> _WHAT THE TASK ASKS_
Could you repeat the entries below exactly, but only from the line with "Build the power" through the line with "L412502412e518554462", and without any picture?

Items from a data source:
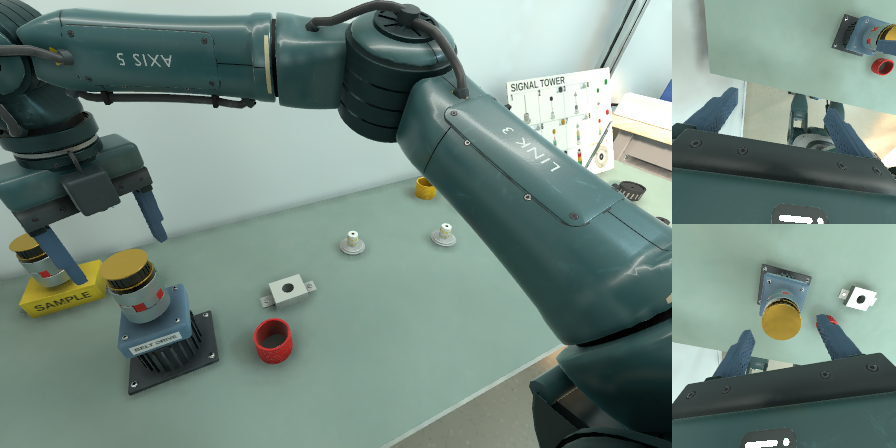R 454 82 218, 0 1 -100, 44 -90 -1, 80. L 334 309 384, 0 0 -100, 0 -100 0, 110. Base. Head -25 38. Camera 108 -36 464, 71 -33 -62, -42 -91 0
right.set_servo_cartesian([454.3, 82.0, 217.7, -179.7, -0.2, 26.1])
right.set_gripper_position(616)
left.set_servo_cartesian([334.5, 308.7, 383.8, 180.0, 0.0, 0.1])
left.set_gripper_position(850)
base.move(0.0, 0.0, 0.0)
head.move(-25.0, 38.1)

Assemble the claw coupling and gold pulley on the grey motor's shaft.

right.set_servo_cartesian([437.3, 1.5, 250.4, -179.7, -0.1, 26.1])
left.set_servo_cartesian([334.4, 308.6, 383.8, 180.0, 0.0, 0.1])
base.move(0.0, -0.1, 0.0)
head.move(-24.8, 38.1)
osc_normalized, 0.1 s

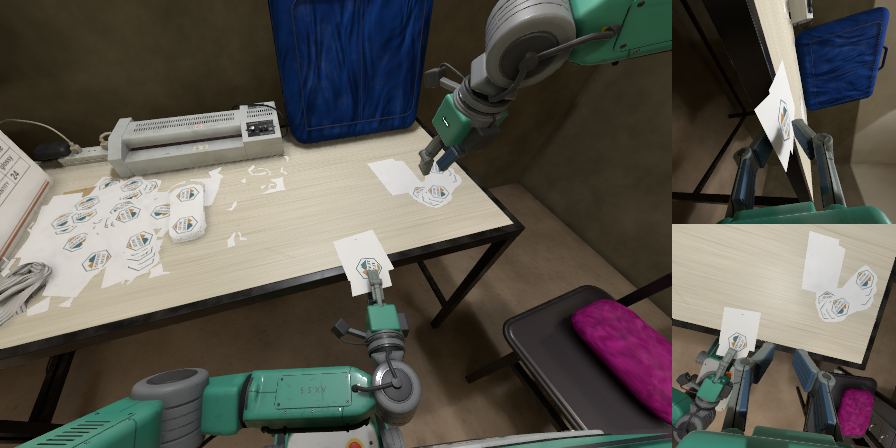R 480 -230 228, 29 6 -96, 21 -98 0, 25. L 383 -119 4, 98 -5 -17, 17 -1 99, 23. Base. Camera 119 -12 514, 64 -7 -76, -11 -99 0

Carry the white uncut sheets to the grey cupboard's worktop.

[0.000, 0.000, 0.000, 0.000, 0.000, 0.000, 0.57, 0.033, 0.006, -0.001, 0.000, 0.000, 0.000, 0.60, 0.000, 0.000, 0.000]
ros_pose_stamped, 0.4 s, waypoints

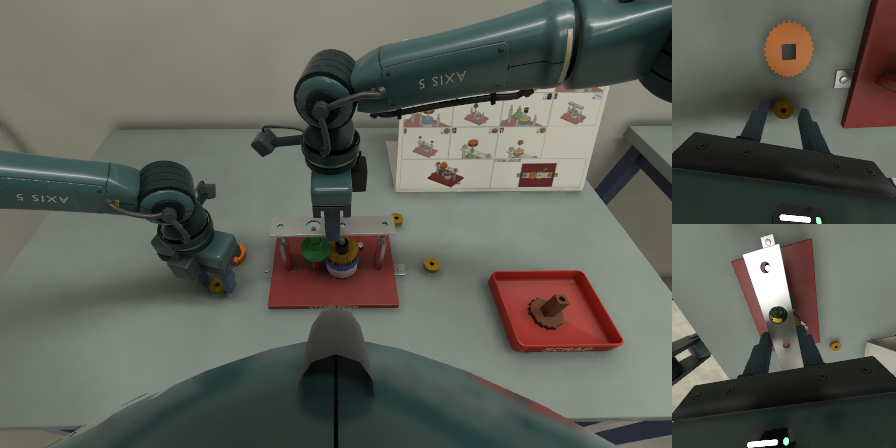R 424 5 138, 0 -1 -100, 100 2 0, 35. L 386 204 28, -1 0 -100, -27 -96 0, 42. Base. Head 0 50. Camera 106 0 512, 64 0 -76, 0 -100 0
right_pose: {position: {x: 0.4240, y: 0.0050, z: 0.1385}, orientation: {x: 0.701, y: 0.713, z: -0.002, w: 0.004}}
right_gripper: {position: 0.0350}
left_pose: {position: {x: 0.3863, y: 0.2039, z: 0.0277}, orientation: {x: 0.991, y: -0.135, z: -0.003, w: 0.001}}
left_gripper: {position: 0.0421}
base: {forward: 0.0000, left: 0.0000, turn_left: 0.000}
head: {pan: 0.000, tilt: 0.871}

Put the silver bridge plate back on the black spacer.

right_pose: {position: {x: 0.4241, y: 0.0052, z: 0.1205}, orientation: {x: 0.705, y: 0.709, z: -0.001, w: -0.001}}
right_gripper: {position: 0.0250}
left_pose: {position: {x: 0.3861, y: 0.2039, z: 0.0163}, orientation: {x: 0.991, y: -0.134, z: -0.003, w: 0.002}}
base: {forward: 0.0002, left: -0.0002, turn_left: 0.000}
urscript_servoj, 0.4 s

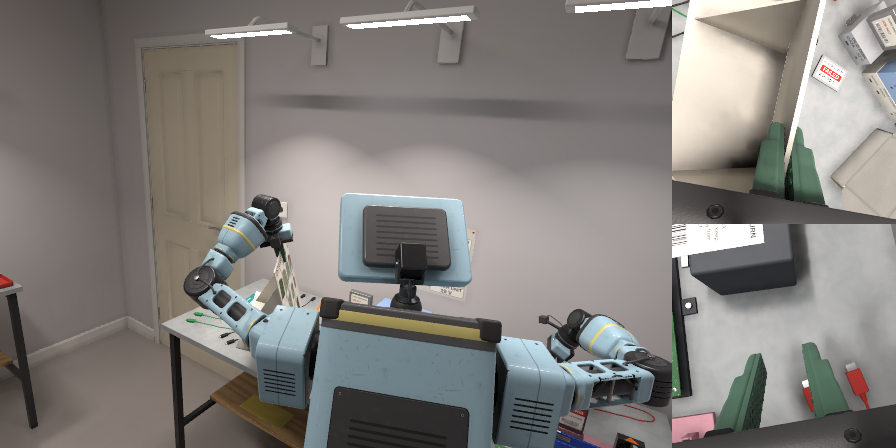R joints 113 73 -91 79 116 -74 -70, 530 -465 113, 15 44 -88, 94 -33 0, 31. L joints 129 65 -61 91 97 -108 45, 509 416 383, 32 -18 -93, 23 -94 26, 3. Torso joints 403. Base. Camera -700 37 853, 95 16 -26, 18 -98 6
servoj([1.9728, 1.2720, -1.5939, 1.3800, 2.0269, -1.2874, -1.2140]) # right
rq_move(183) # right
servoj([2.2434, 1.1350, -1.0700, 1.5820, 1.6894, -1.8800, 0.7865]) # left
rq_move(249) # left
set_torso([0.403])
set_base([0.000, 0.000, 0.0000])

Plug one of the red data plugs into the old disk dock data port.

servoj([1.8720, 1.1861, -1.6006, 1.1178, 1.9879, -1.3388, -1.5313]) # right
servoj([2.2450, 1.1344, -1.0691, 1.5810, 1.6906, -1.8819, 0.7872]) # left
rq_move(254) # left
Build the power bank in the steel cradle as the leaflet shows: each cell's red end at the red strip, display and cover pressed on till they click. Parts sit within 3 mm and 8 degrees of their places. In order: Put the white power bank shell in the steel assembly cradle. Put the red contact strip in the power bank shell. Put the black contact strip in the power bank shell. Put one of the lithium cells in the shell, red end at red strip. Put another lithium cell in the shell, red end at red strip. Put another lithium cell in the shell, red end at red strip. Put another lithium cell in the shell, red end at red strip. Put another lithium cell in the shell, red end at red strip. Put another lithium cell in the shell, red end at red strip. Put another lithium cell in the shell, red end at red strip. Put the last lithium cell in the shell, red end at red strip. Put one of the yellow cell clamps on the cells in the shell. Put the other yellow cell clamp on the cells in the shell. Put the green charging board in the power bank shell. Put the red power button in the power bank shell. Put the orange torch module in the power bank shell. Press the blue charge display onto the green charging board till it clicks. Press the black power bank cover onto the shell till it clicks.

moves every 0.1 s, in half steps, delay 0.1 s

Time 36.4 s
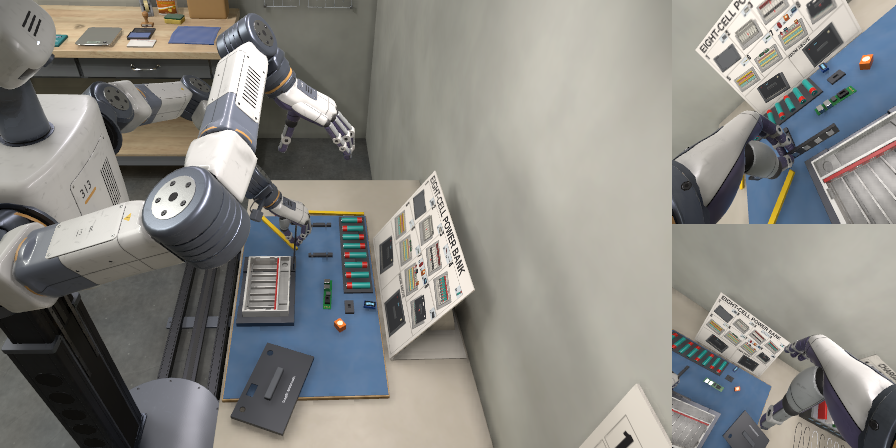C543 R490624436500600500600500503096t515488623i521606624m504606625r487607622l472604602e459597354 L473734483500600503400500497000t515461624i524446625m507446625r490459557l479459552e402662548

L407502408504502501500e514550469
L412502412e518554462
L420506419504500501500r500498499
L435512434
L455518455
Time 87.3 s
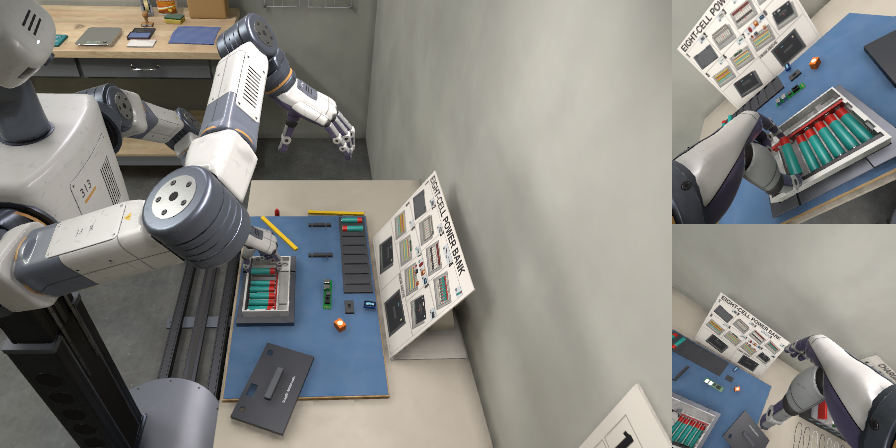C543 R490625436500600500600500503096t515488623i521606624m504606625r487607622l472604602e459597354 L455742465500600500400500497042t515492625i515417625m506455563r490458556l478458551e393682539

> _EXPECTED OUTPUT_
Build the power bank in the steel cradle as the leaflet shows: each cell's red end at the red strip, display and cover pressed on till they click. Parts sit within 3 mm and 8 degrees of their places. In order: Put the white power bank shell in the steel assembly cradle. Put the red contact strip in the power bank shell. Put the black contact strip in the power bank shell. Put one of the lithium cells in the shell, red end at red strip. Put another lithium cell in the shell, red end at red strip. Put another lithium cell in the shell, red end at red strip. Put another lithium cell in the shell, red end at red strip. Put another lithium cell in the shell, red end at red strip. Put another lithium cell in the shell, red end at red strip. Put another lithium cell in the shell, red end at red strip. Put the last lithium cell in the shell, red end at red strip. Put one of the yellow cell clamps on the cells in the shell. Put the other yellow cell clamp on the cells in the shell. Put the green charging board in the power bank shell. Put the red power button in the power bank shell. Put the orange torch module in the power bank shell. Press the blue charge display onto the green charging board till it clicks. Press the black power bank cover onto the shell till it clicks.

moves every 0.1 s, in half steps, delay 0.1 s

Time 36.4 s
C543 R490624436500600500600500503096t515488623i521606624m504606625r487607622l472604602e459597354 L473734483500600503400500497000t515461624i524446625m507446625r490459557l479459552e402662548

L407502408504502501500e514550469
L412502412e518554462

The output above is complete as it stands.